Выбрать главу

Я съехал и снял квартиру-студию с видом на парк Кембридж Коммон, разбитый на том самом месте, где Джордж Вашингтон принял командование Континентальной армией. Квартира была на втором этаже, очень солнечная и стильная. Моя кровать стояла в нише у окна, так что я мог читать лежа и наблюдать за сменой времен года: сначала яркие цвета осени, потом дожди и, наконец, снег. Место было просто идеальным. Именно здесь я решил начать настоящее сражение с самим собой. Но почти сразу же стал терпеть поражения. Я часто пропускал лекции и встречи с другими стипендиатами, потому что мне не хватало времени на работу над книгой. Но работа не шла. Я садился за компьютер и перечитывал рассказанные солдатами истории, и меня вновь охватывали так хорошо знакомые мне гнев и отчаяние. Их рассказы заставляли меня вспоминать собственный опыт, думать о своих поступках на войне.

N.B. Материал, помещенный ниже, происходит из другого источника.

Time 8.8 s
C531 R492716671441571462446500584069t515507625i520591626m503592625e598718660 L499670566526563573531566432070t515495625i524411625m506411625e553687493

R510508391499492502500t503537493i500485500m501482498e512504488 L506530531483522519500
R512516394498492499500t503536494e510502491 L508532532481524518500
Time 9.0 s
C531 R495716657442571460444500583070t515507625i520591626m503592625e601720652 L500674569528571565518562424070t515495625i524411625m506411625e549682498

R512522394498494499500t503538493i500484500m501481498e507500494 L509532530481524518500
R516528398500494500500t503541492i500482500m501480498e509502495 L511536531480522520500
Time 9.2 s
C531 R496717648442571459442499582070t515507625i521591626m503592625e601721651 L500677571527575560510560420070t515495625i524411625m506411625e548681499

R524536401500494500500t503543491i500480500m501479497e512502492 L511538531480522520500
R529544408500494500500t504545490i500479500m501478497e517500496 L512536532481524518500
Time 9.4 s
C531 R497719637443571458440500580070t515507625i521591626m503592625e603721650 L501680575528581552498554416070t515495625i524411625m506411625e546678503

Я боролся с этими неприятными мыслями, ложась на пол возле камина, распивая виски и выкуривая одну сигарету за другой. Выдыхая сигаретный дым в каминную трубу, я вспоминал, как когда-то писал об одном мексиканском племени из штата Чиапас: они пили кока-колу, ложились на спину и рыгали, считая, что так молятся Богу. Но мой Бог, судя по всему, уже устал от моих молитв и историй.

Работе над книгой мешала не инерция или лень. Просто я столкнулся с необходимостью проанализировать те переживания, которые накопились за проведенные на войне годы. Сейчас я был в безопасности, обстановка располагала к тому, чтобы предаться размышлениям. И вот я оказался один на один со всеми проблемами, которые так долго не хотел признавать. Раньше я думал, что контролирую ситуацию. Но больше притворяться не получалось. Раздумья о прошлом, укоры совести мучили меня почти постоянно. Мне везде мерещилось лицо Талеба Салема Нидала: оно мне снилось, его форму принимали пятна копоти на камине.

Кроме того, почти никто из ветеранов не соглашался со мной разговаривать. Мне уже казалось, что вся эта затея с книгой ни к чему не приведет. Написать не получалось толком ни строчки. Сначала я заставлял себя написать одну или две страницы, прежде чем сделать перерыв и покурить, потом — один или два абзаца, а потом и вовсе одно предложение. Через какое-то время я садился за компьютер, уже понимая, что поработать не удастся, и тянулся за бутылкой. Я говорил себе, что алкоголь поможет мне расслабиться и слова придут сами. Но они почти никогда не приходили. Я был в отчаянии. Попытался убедить себя, что это не посттравматический синдром, а проблемы с концентрацией внимания. Я знал, что в таких случаях часто прописывают аддералл и что студенты иногда незаконно покупают это лекарство, чтобы тратить меньше времени на сон и лучше концентрироваться. Набрался храбрости и попросил своего врача прописать мне этот препарат. Он согласился, хотя и неохотно.

Первый раз я принял две таблетки по 10 мг, как и полагалось по рецепту. У меня появилось чувство тревоги, зато я действительно смог сосредоточиться на работе. За пару дней написал больше, чем за несколько недель до этого. И решил, что нашел то, что нужно. Но когда действие лекарства прекращалось, я чувствовал огромную усталость. Аддералл вроде кокаина — слишком сильно стимулирует нервную систему. Я начал принимать сначала в два, потом в три раза больше таблеток, чем следовало. Садился за компьютер, писал несколько предложений, но чувство тревоги нарастало. Чтобы успокоиться, выпивал, после выпивки хотелось покурить. И вот я опять оказывался на полу, наблюдал, как сигаретный дым влетает в каминную трубу, и представлял, что он растворяется среди призраков Вашингтона и его солдат, готовящихся к наступлению на Бостон. После короткого искусственного подъема я снова не мог работать, даже с помощью таблеток.

Будучи не в состоянии писать, думать я все-таки мог, и мысли мои постоянно возвращались к Талебу Салему Нидалу. Снова и снова в голове прокручивались кадры снятого мною видео: безысходность на его лице, его голос. Я полностью погрузился в саморазрушение. Иногда я пытался рассказать другим о том, что сделал. Но мое отчаяние, настойчивость и неразборчивая пьяная речь делали эту и без того мрачную историю совсем невыносимой и никому не понятной. И я оставался один на один со своей совестью.